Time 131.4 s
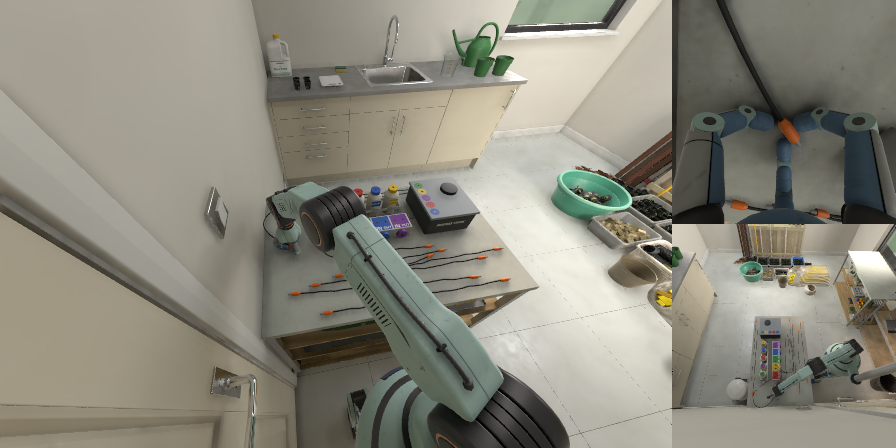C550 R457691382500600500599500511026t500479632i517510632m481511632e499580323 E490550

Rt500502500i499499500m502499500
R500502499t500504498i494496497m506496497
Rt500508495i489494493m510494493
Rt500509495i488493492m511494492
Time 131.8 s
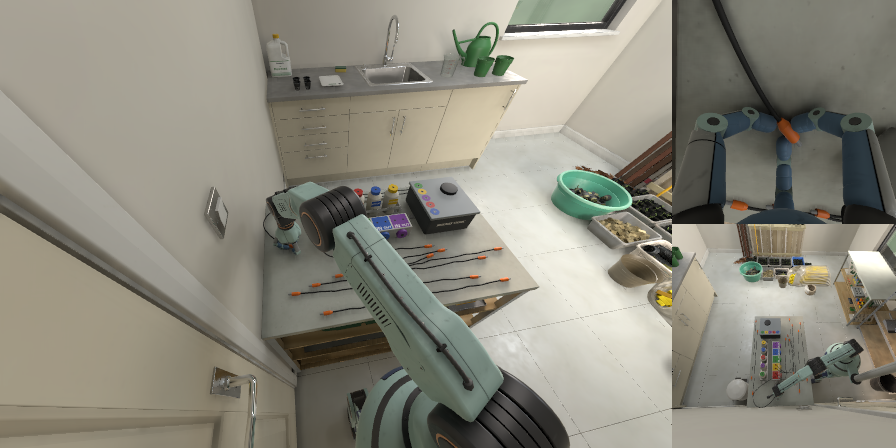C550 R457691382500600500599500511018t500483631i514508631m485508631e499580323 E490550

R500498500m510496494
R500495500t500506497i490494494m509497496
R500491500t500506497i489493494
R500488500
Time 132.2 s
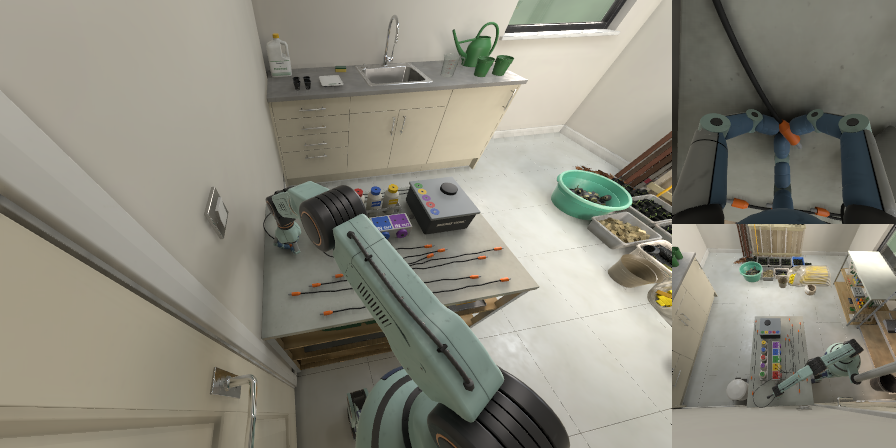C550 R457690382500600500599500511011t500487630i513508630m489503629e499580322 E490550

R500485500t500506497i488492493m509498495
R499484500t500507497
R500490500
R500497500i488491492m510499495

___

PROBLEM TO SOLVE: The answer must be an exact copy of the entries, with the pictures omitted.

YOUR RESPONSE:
Time 131.4 s
C550 R457691382500600500599500511026t500479632i517510632m481511632e499580323 E490550

Rt500502500i499499500m502499500
R500502499t500504498i494496497m506496497
Rt500508495i489494493m510494493
Rt500509495i488493492m511494492
Time 131.8 s
C550 R457691382500600500599500511018t500483631i514508631m485508631e499580323 E490550

R500498500m510496494
R500495500t500506497i490494494m509497496
R500491500t500506497i489493494
R500488500
Time 132.2 s
C550 R457690382500600500599500511011t500487630i513508630m489503629e499580322 E490550

R500485500t500506497i488492493m509498495
R499484500t500507497
R500490500
R500497500i488491492m510499495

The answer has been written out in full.